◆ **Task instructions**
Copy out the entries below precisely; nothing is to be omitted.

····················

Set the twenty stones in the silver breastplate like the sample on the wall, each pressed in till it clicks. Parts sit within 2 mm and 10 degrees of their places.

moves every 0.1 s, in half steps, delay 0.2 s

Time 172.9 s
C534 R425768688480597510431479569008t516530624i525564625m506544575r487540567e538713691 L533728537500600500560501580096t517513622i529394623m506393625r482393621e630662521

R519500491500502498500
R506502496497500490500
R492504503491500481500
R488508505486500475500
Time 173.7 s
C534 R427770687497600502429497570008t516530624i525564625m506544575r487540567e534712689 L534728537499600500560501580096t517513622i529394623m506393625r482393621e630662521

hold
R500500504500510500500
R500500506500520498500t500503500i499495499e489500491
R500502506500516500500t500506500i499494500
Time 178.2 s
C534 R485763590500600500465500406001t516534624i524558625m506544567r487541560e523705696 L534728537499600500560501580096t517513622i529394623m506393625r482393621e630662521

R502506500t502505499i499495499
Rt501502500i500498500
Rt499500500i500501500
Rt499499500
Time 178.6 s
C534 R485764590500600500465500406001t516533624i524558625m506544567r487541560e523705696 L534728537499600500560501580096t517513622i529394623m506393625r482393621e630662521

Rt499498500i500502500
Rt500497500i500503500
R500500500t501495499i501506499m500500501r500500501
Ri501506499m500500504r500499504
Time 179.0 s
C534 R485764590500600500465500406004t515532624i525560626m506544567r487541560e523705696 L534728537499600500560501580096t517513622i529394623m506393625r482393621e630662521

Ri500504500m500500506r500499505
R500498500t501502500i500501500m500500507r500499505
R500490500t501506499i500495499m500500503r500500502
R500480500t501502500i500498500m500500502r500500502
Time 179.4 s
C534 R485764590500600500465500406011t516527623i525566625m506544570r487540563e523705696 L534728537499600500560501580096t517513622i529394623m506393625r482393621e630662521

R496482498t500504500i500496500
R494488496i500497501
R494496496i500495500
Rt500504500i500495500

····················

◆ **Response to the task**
Set the twenty stones in the silver breastplate like the sample on the wall, each pressed in till it clicks. Parts sit within 2 mm and 10 degrees of their places.

moves every 0.1 s, in half steps, delay 0.2 s

Time 172.9 s
C534 R425768688480597510431479569008t516530624i525564625m506544575r487540567e538713691 L533728537500600500560501580096t517513622i529394623m506393625r482393621e630662521

R519500491500502498500
R506502496497500490500
R492504503491500481500
R488508505486500475500
Time 173.7 s
C534 R427770687497600502429497570008t516530624i525564625m506544575r487540567e534712689 L534728537499600500560501580096t517513622i529394623m506393625r482393621e630662521

hold
R500500504500510500500
R500500506500520498500t500503500i499495499e489500491
R500502506500516500500t500506500i499494500
Time 178.2 s
C534 R485763590500600500465500406001t516534624i524558625m506544567r487541560e523705696 L534728537499600500560501580096t517513622i529394623m506393625r482393621e630662521

R502506500t502505499i499495499
Rt501502500i500498500
Rt499500500i500501500
Rt499499500
Time 178.6 s
C534 R485764590500600500465500406001t516533624i524558625m506544567r487541560e523705696 L534728537499600500560501580096t517513622i529394623m506393625r482393621e630662521

Rt499498500i500502500
Rt500497500i500503500
R500500500t501495499i501506499m500500501r500500501
Ri501506499m500500504r500499504
Time 179.0 s
C534 R485764590500600500465500406004t515532624i525560626m506544567r487541560e523705696 L534728537499600500560501580096t517513622i529394623m506393625r482393621e630662521

Ri500504500m500500506r500499505
R500498500t501502500i500501500m500500507r500499505
R500490500t501506499i500495499m500500503r500500502
R500480500t501502500i500498500m500500502r500500502
Time 179.4 s
C534 R485764590500600500465500406011t516527623i525566625m506544570r487540563e523705696 L534728537499600500560501580096t517513622i529394623m506393625r482393621e630662521

R496482498t500504500i500496500
R494488496i500497501
R494496496i500495500
Rt500504500i500495500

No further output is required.